Pasdeloup was sincerely fond of music but he was a very ordinary musician. He had little of Seghers’s feeling and profound comprehension of the art. In Seghers’s hands the popular concerts would have become an admirable undertaking, but Pasdeloup, in spite of his zeal and skill, was able to give them only a superficial and deceptive brilliancy. Besides, Seghers would have worked for the development of the French school whom Pasdeloup, with but few exceptions, kept under a bushel until 1870. Among these exceptions were a symphony by Gounod, one by Gouvy and the overture to Berlioz’s Frances-Juges. Until the misfortunes and calamities of that terrible year the French symphonic school had been repressed and stifled between the Société des Concerts and the Concerts Populaires. Perhaps they were necessary so that this school might be freed and give flight to its fancies.
Chapter XVIII
Rossini
Nowadays it is difficult to form any idea of Rossini’s position in our beautiful city of Paris half a century ago. He had retired from active life a long time before, but he had a greater reputation in his idleness than many others in their activity. All Paris sought the honor of being admitted to his magnificent, high-windowed apartment. As the demigod never went out in the evening, his friends were always sure of finding him at home. At one time or another all sorts of social sets rubbed elbows at his great soirees. The most brilliant singers and the most famous virtuosi appeared at these “evenings.” The master was surrounded by sycophants, but they did not influence him, for he knew their true worth. He ruled his regular following with the hauteur of a superior being who does not deign to reveal himself to the first comer. It is a question how he came to be held in such honor.
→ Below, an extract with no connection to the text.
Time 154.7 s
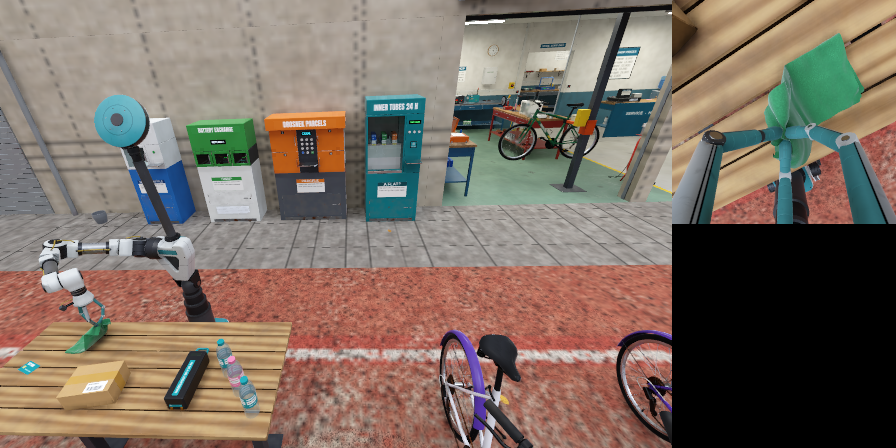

His works, outside of the Barbier and Guillaume Tell, and some performances of Moïse, belonged to the past. They still went to see Otello at the Théâtre-Italien, but that was to hear Tamberlick’s C diesis. Rossini was under so little illusion that he tried to oppose the effort to have Semiramide put into the repertoire at the Opéra. And, nevertheless, the Parisian public actually worshipped him.
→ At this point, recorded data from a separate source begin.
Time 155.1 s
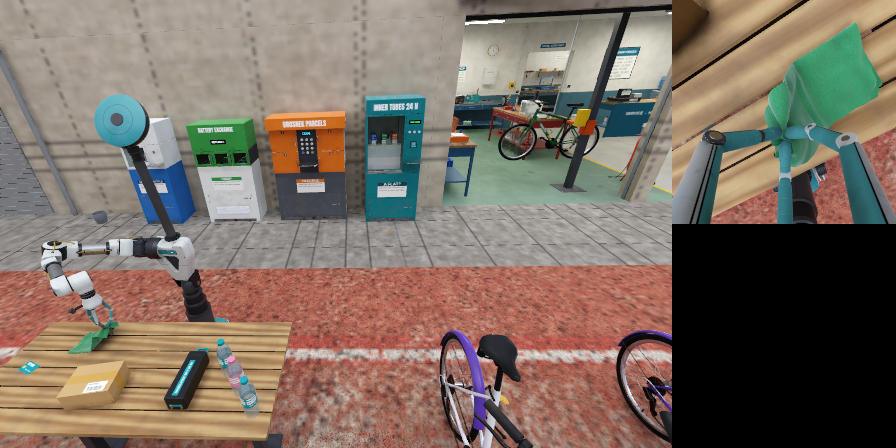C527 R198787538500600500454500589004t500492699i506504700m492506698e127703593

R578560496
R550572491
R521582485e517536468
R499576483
This public—I am speaking now of the musical public or what is called that—was divided into two hostile camps. There were the lovers of melody who were in the large majority and included the musical critics; and, on the other side, the subscribers to the Conservatoire and the Maurin, Alard and Amingaud quartets. They were devotees of learned music; “poseurs,” others said, who pretended to admire works they did not understand at all.
There was no melody in Beethoven; some even denied that there was any in Mozart. Melody was found, we were told, only in the works of the Italian school, of which Rossini was the leader, and in the school of Herold and Auber, which was descended from the Italian.
The Melodists considered Rossini their standard bearer, a symbol to rally around, even though they had just obtained good prices for his works at the second-hand shops and now permitted them to fall into oblivion.
From some words he let fall during our intimacy I can state that this neglect was painful to him. But it was a just—perhaps too just—retribution for the fatality with which Rossini, doubtless in spite of himself, served as a weapon against Beethoven. The first encounter was at Vienna where the success of Tancred crushed forever the dramatic ambitions of the author of Fidelio; later, at Paris, they used Guillaume Tell in combating the increasing invasion of the symphony and chamber music.
I was twenty when M. and Mme. Viardot introduced me to Rossini. He invited me to his small evening receptions and received me with his usual rather meaningless cordiality. At the end of a month, when he found that I asked to be heard neither as a pianist nor as a composer, he changed his attitude. “Come and see me tomorrow morning,” he said. “We can talk then.”